Le 4 février dernier, un loup a été retrouvé mort sur la commune de Laveissenet, dans le Cantal. L’animal, identifié comme un jeune mâle selon les premiers éléments, présentait une blessure à hauteur de la colonne vertébrale. Dans les heures ayant suivi cette découverte, un chasseur s’est présenté de lui-même à la gendarmerie. Il a expliqué avoir cru tirer un renard lors d’une battue organisée quelques jours auparavant.
Sur le plan judiciaire, la situation paraît aujourd’hui clairement établie. Le parquet évoque une absence d’intentionnalité et s’oriente vers un simple rappel à la loi. Les forces de l’ordre ont par ailleurs estimé que le tir, en tant que tel, ne présentait pas de caractère dangereux. Il ne s’agirait donc pas d’un acte de braconnage. Juridiquement, le dossier semble suivre une voie balisée. Mais au-delà du droit, une interrogation persiste.

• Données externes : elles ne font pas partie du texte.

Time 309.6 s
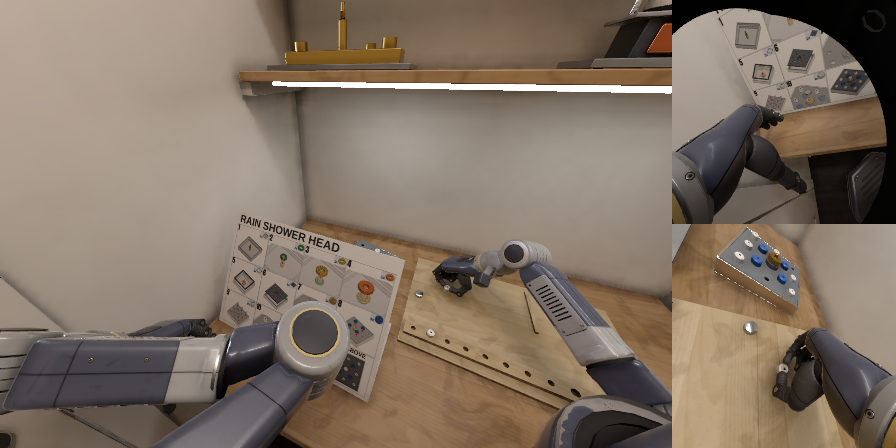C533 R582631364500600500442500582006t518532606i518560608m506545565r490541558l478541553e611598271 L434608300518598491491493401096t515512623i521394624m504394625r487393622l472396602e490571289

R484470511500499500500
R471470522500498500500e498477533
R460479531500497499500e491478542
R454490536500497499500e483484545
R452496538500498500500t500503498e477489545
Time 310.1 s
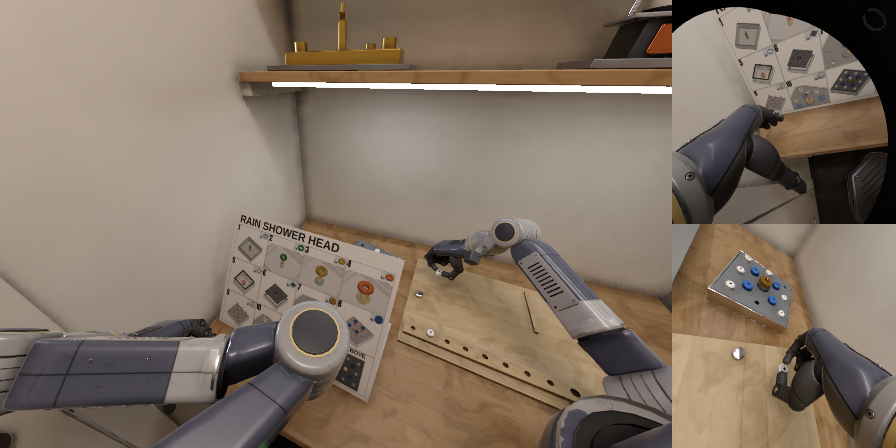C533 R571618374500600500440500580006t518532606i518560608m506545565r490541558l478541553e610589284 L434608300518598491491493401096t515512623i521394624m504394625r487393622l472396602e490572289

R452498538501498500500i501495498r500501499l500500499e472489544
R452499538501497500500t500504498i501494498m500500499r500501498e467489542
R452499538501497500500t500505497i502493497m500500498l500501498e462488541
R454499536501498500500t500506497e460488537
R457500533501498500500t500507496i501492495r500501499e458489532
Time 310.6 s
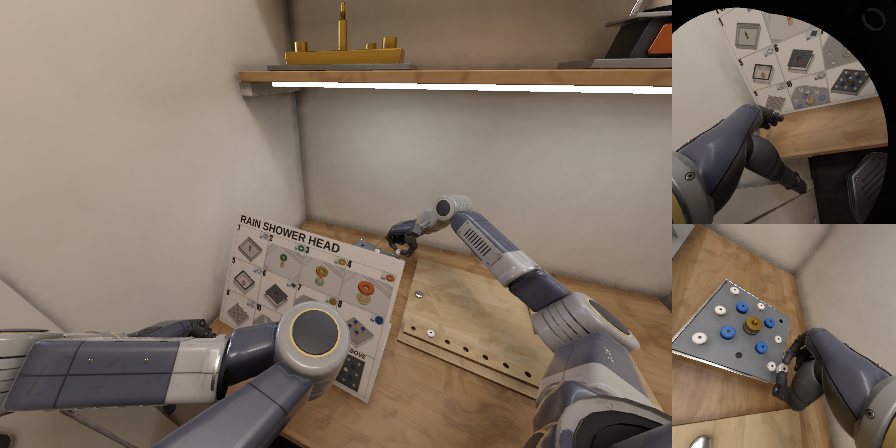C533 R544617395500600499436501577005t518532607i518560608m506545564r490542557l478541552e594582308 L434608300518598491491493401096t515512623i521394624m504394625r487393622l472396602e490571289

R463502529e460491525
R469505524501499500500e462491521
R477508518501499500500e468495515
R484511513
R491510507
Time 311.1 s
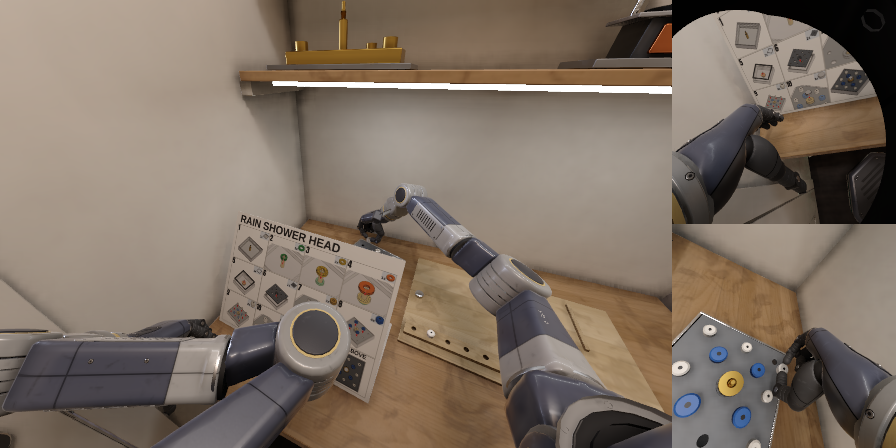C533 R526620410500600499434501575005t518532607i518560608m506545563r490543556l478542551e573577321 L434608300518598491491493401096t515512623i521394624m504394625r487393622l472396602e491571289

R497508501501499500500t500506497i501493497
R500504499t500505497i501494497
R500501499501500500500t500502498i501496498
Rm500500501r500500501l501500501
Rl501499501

L’identification de l’animal constitue un premier point de discussion. À distance, dans un couvert fermé, dans le contexte mouvant d’une battue, l’erreur est possible. Aucun chasseur sérieux ne prétendra le contraire. La chasse se pratique dans un environnement vivant, imparfait, parfois trompeur. Reconnaître cette réalité n’est ni une faiblesse ni une excuse, mais un constat.

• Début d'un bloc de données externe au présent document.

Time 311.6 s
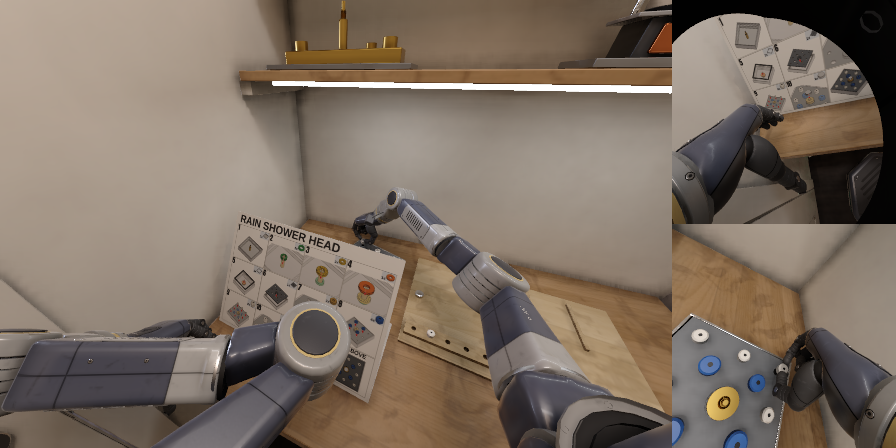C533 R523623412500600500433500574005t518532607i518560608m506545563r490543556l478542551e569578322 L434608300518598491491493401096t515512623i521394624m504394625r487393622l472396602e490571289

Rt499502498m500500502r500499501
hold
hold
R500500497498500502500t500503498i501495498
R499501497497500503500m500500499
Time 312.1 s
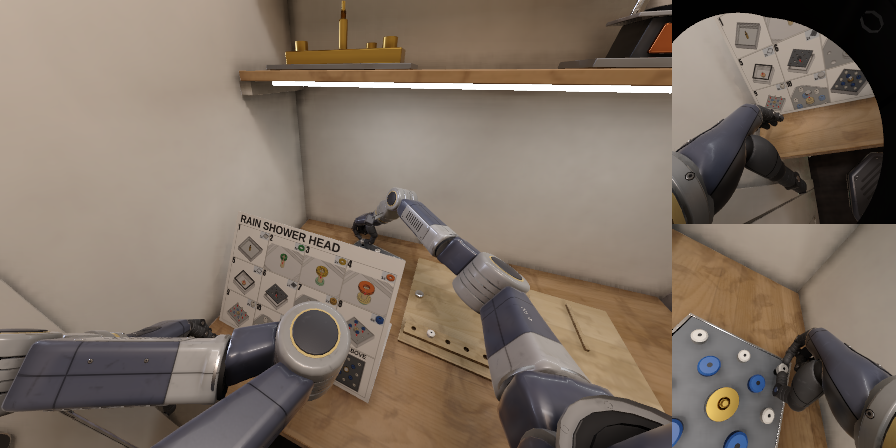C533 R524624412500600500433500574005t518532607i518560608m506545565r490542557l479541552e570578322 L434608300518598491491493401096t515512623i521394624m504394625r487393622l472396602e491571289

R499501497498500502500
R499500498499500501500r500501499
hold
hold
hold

Pour autant, l’élément le plus troublant ne réside peut-être pas dans cette confusion invoquée. Il tient dans une déclaration rapportée : le chasseur aurait indiqué ne pas être allé vérifier l’animal après le tir, expliquant qu’il avait l’habitude de laisser les renards sur place. C’est précisément ici que le débat dépasse la seule question de l’identification.
Comment peut-on ne pas aller contrôler le résultat de son tir ? Renard soit-il.
La recherche de l’animal fait partie intégrante de l’acte de chasse. Elle n’est ni accessoire ni facultative. Elle relève du respect du gibier, du respect de l’animal sauvage, mais aussi du respect que le chasseur se doit à lui-même. Vérifier son tir, s’assurer de la mort effective, éviter toute souffrance inutile : ces principes constituent un socle éthique fondamental. Ils valent pour toutes les espèces chassées.
La chasse s’est précisément construite sur cette exigence de responsabilité. Les formations au permis insistent, à juste titre, sur la sécurité du tir, mais également sur ce qui suit l’action : contrôle de l’animal, recherche au sang si nécessaire, gestion appropriée du prélèvement. Tirer ne marque pas la fin de l’acte cynégétique, mais en engage la suite.
Ne pas vérifier, c’est introduire un doute. Il serait toutefois malhonnête de ne voir dans cette affaire que des manquements.
Le chasseur concerné s’est présenté spontanément aux autorités. Il ne s’est pas dissimulé. Il n’a pas attendu d’être identifié ni contraint. Dans une période où la défiance envers la chasse est forte, ce geste mérite d’être reconnu. Sur ce point précis, il n’y a pas matière à reproche, bien au contraire.
La justice, de son côté, a choisi la voie du discernement. Absence d’intentionnalité, absence de mise en danger, coopération immédiate : le rappel à la loi apparaît comme une réponse proportionnée. Les forces de police comme le parquet ont fait preuve de mesure et de sang-froid. Il faut aussi savoir le souligner.
Cette affaire s’inscrit par ailleurs dans un contexte plus large. Le Cantal connaît depuis plusieurs années le retour naturel du loup. Une meute s’est installée dans le massif des monts du Cantal, une première depuis plus d’un siècle. En 2025, plus d’une centaine d’animaux d’élevage ont été déclarés victimes d’attaques classées « loup non exclu » par l’Office français de la biodiversité. Cet incident a eu lieu en 2026. Peut-être, d’ici peu qu’il en sera autrement?